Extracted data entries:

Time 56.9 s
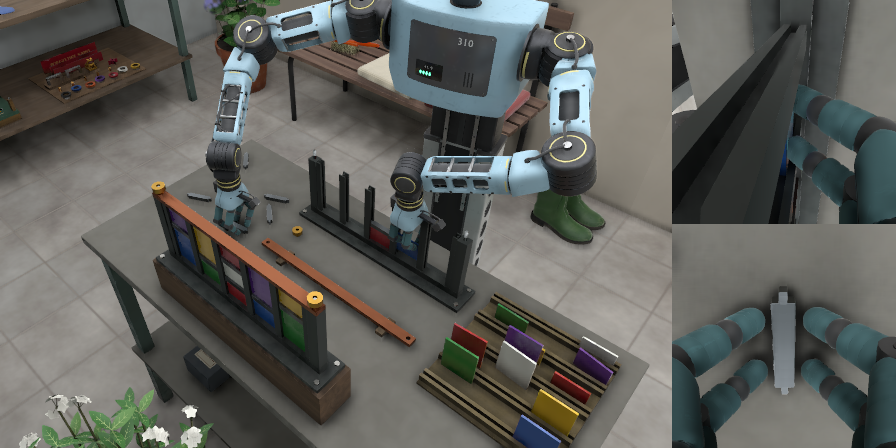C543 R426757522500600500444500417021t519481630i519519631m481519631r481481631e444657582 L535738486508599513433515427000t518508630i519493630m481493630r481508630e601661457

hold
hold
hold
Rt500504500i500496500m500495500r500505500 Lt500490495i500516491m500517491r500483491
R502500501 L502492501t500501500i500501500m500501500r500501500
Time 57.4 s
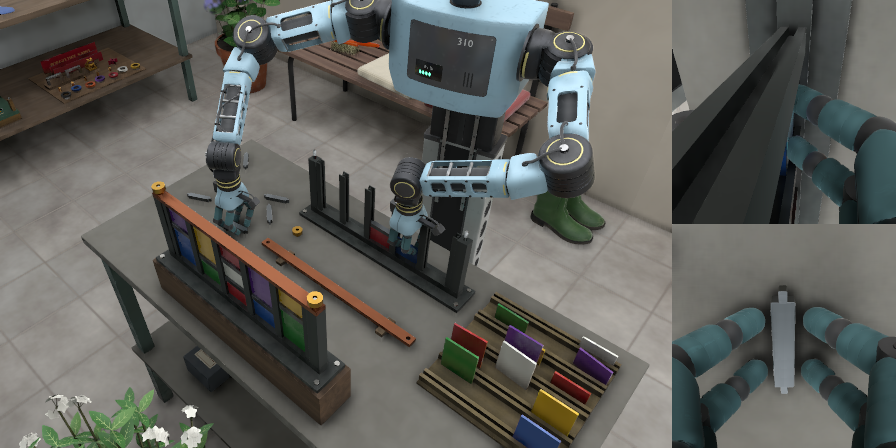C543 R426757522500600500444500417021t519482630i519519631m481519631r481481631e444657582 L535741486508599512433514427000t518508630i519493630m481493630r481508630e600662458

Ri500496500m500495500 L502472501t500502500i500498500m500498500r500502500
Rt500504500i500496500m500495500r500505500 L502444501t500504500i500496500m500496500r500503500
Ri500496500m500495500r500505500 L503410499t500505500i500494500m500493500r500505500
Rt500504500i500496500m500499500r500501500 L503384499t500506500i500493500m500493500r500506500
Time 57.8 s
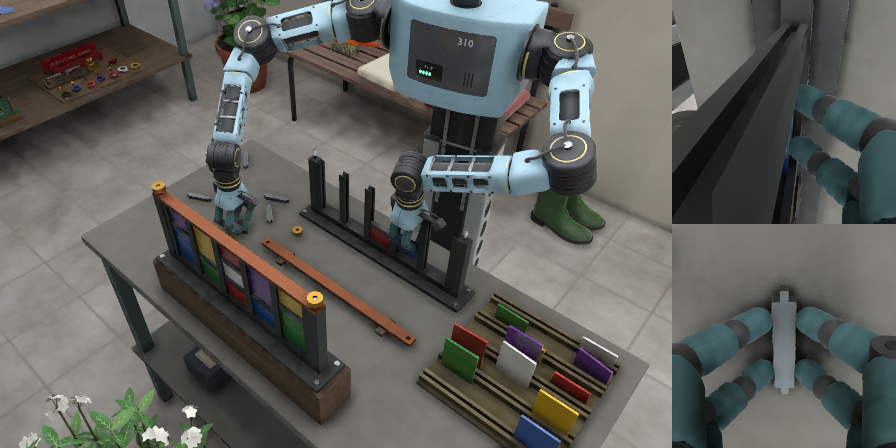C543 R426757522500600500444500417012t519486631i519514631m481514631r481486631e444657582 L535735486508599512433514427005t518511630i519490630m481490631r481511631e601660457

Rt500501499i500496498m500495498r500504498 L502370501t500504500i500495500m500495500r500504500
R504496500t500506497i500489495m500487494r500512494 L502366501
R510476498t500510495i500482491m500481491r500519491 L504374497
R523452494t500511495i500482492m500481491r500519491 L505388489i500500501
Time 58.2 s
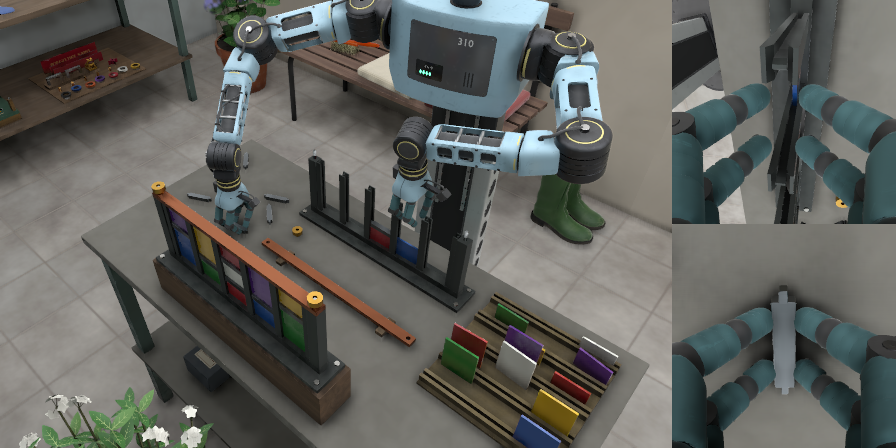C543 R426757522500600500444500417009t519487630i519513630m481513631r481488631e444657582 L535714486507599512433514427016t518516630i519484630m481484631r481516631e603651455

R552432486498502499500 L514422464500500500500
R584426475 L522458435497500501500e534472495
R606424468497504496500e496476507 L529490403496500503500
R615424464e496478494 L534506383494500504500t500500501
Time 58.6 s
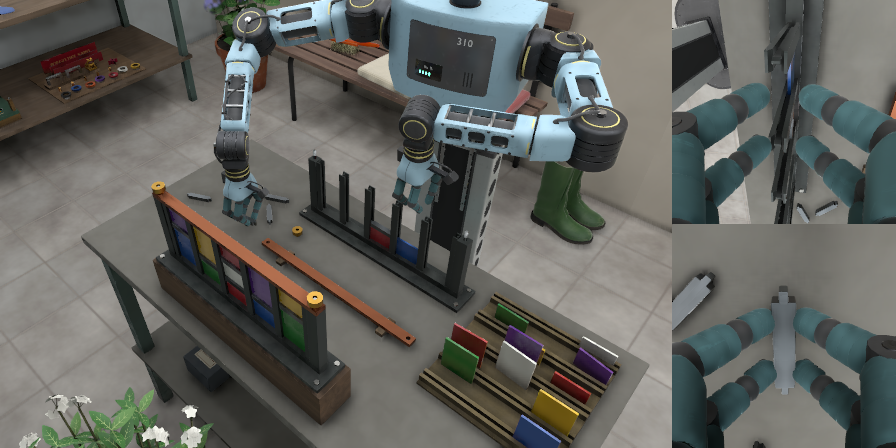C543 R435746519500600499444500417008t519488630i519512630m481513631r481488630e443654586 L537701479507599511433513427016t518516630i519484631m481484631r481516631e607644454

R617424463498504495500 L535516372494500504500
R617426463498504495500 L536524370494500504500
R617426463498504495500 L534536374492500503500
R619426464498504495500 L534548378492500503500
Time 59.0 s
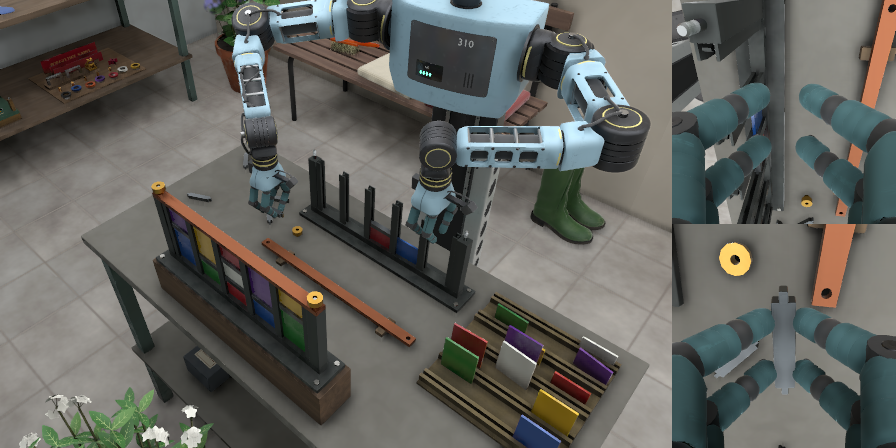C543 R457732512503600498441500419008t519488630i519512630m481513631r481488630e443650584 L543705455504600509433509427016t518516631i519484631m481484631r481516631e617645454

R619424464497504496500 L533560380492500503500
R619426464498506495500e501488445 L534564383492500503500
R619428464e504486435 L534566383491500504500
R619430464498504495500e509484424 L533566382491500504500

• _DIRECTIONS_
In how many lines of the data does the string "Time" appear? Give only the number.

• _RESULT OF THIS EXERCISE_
6